Underwater swimmers and crawlers could speed up rescue efforts for incidents such as the recent sinking of a South Korean Navy frigate

Underwater Crawler What's up, isopod brethren? Korea Times

South Korea's flock of robotic teachers look and sound goofy, but the nation is deadly serious about its latest project: developing aquatic robots by 2016 which can swim and crawl their way across the seafloor several miles down for search and rescue purposes, according to the Korea Times.

The government announced today that it would spend about $18 million (20 billion won) over the next five years to create its creepy-crawly robot. That represents a doubling of the project's budget following the sinking of the South Korean Navy frigate Cheonan late last month, which killed dozens of sailors.

Such six-legged devices would walk at speeds of 98 feet per second and swim at up to 59 feet per second. The design specs call for it to patrol the seabed at depths of about 3.7 miles.

A shallow-sea version would come online by 2012, with a deep-sea prototype slated for 2015. The robots would also carry sonar equipment, according to The Korea Herald.

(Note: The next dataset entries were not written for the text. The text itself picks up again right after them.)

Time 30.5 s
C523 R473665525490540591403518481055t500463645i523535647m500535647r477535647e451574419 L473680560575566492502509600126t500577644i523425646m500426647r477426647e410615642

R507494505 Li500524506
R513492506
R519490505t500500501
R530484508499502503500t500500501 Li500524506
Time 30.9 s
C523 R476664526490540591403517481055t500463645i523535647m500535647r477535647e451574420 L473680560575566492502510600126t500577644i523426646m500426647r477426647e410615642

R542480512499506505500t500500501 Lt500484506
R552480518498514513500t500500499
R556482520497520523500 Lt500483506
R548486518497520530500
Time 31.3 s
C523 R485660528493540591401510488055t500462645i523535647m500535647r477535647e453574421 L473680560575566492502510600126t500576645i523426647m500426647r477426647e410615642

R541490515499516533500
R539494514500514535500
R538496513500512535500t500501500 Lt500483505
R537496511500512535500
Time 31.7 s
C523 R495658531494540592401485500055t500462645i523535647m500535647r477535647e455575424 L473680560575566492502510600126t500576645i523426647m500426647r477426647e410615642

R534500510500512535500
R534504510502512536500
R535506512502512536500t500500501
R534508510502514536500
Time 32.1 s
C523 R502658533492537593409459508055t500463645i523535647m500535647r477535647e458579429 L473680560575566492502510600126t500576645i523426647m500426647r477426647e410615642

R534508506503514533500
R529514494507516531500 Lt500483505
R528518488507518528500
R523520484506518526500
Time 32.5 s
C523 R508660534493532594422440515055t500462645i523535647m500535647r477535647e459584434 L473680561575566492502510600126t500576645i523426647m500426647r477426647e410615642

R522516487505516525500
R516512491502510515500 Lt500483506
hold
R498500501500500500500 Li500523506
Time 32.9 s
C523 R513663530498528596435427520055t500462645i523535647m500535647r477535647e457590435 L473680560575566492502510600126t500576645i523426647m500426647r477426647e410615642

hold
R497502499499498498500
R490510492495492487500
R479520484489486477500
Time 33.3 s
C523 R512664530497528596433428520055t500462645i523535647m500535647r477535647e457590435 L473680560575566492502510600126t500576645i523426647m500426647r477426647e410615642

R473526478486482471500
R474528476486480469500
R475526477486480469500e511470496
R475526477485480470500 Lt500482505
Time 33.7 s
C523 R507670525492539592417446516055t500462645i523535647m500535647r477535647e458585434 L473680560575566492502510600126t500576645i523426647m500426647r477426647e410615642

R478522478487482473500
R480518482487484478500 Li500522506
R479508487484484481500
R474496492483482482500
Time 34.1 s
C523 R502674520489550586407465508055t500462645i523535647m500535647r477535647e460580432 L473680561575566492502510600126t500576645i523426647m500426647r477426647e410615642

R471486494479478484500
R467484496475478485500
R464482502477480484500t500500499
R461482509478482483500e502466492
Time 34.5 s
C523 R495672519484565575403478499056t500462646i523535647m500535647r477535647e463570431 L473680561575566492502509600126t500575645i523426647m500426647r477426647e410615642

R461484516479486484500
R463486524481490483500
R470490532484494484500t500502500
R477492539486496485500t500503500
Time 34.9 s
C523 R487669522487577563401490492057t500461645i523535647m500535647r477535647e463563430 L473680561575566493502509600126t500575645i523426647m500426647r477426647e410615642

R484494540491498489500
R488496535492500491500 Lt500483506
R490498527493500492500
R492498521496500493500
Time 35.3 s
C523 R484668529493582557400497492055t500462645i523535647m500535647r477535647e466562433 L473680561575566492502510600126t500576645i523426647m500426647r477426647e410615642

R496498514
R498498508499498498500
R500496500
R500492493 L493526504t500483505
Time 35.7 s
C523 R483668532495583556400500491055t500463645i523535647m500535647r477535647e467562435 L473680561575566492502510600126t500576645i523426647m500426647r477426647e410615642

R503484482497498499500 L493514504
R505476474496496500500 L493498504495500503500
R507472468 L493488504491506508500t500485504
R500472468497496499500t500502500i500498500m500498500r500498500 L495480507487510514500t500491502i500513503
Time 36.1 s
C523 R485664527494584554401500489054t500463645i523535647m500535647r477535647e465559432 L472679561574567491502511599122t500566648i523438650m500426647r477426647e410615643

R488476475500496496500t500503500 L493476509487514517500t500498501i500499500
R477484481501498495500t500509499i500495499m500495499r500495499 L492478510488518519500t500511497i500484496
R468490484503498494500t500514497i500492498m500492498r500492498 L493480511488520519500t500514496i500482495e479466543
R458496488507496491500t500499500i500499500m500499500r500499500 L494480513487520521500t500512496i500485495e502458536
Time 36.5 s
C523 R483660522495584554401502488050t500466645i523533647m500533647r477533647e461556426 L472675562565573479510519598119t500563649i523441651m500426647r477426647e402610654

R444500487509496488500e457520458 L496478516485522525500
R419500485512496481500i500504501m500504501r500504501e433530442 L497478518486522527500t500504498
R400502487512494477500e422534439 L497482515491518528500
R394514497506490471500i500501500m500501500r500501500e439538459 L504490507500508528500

The South Korean ministry believes that having such a drone might have sped up search and rescue efforts for the Cheonan sinking incident, which took place in the West Sea with strong tidal currents and poor visibility.

Other nations have already deployed small swarms of marine robots for scientific research, and a U.S. robotic glider completed the first underwater robot crossing of the Atlantic late last year. A Canadian robot also became the first Internet-enabled undersea observatory around the same time.

[via Korea Times and The Korea Herald]

8 Comments

how fast? ... oh ok so publicly ~5mph :|
pretending i can run ~7mph on land.. O_O

just make sure they stay on short missions ;)

*5swimming & 8running (mph) ...and ur average fit human can swim ~4mph? :/

Fun they could probably use these robots to selfdestruct..or attach themselves to mines if found

So the design specs call for it to patrol the seabed at depths of about 6km. That's not for search and rescue.

Wow. I want one of these... BTW 98 feet per second is 67 mph, and 59 feet per second is 40 mph. I sincerely doubt that is possible unless these robots are jet powered.

@duhimdumb you corrected them before I got a chance. I'm thinking I'd believe 98 feet/min over per second. Not saying its not possible, I just doubt it.

30bcf4e2

Too bad the folks at PopSci don't do simple math .....

This is an impressive idea....it could save lives! That's very important. These little robots could be used in all kinds of water search and rescues, which could save even more lives because this way humans wouldn't be risking themselves to save other humans. I think this is a way better use of technology than just developing robots to do household chores.